The visible job order

This is what was explicitly said to you: That media promotion is needed in various channels–print, web (websites and blogs, social media), TV.

After evaluating the nature of the event (a film festival) and the resources available (they gave you nothing but a pre-written press release and an event poster which has had various reincarnations throughout the duration of the project–far too many than you can count), you deemed blogs and social media as the most suitable channels for promoting the event. It’s free, it’s fast, it’s viral. Given the short amount of time between the time the job was assigned and the date of the actual event, this is the best step to do.

Of course you also sent press releases to newspapers, but cut out magazines since these need at least two months notice. But TV…you tried your best to contact some people working there but that wasn’t your priority channel. Who watches TV, anyway? It’s not the most effective medium for promoting films these days. There’s Youtube and Facebook and other similar sites, after all.

So you put your plan to action. Text and photos were sent to newspapers, blogs, and websites. You took advantage of the wide fan base your university has on Facebook and Twitter and asked people to spread the word (which they did). You monitored the event’s media exposure and it seemed okay. Until you realized that you missed one thing…

The invisible job order

You were so busy putting your plan (the most suitable channels to use—in your relatively young mind, anyway) to action that you forgot to complement your logic with intuition. You did the job, yes. But you did not do the job, no.

Here’s what you failed to do: You failed to please the university’s benefactors, the ones who made this event possible. By following the logical media publicity method to use, and by ignoring their wish to be guests on a TV show (whatever TV show, as long as they see their faces on TV), in their eyes, your efforts were fruitless.

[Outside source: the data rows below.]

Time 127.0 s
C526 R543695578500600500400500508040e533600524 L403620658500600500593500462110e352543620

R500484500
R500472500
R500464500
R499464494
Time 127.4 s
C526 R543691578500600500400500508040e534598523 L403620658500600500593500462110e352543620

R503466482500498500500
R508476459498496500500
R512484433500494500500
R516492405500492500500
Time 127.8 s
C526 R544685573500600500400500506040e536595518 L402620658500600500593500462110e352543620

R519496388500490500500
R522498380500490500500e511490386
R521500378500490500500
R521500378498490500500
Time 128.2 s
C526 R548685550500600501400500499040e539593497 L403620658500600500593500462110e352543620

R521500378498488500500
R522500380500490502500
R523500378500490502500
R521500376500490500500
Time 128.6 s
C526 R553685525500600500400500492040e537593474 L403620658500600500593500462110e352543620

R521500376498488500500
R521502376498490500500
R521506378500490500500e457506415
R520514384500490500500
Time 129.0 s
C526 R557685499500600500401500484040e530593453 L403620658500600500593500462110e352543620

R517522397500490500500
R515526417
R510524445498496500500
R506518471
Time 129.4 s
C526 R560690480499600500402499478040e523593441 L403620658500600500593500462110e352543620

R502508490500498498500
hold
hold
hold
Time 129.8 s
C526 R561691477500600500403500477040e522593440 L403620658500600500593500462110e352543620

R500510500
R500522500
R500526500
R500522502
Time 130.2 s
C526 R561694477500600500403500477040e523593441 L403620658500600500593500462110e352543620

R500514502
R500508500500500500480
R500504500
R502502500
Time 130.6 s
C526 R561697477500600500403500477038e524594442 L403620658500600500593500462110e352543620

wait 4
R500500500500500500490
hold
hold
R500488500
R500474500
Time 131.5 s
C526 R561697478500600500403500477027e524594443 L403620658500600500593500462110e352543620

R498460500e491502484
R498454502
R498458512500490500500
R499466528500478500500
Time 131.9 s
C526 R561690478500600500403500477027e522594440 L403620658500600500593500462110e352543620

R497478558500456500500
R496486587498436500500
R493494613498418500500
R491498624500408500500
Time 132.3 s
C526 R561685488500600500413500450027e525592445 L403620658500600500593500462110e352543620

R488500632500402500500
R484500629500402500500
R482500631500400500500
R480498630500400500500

You can chalk it up to age gap which makes their TV obsession outdated, and that may be true. You can think that they’re probably hurrying to build legacies because in their old age, time is running out, and this may be true. You can infer that maybe this has to do with rich people’s ego as much as it has to do with promoting an ethnicity’s culture, and that may of course be true. But the bottom line is, a skilled communicator is one who can balance logic with intuition. That is, with getting the job strategically and logically done while appeasing and fulfilling the powerful ones’ unspoken wishes, motivations and desires.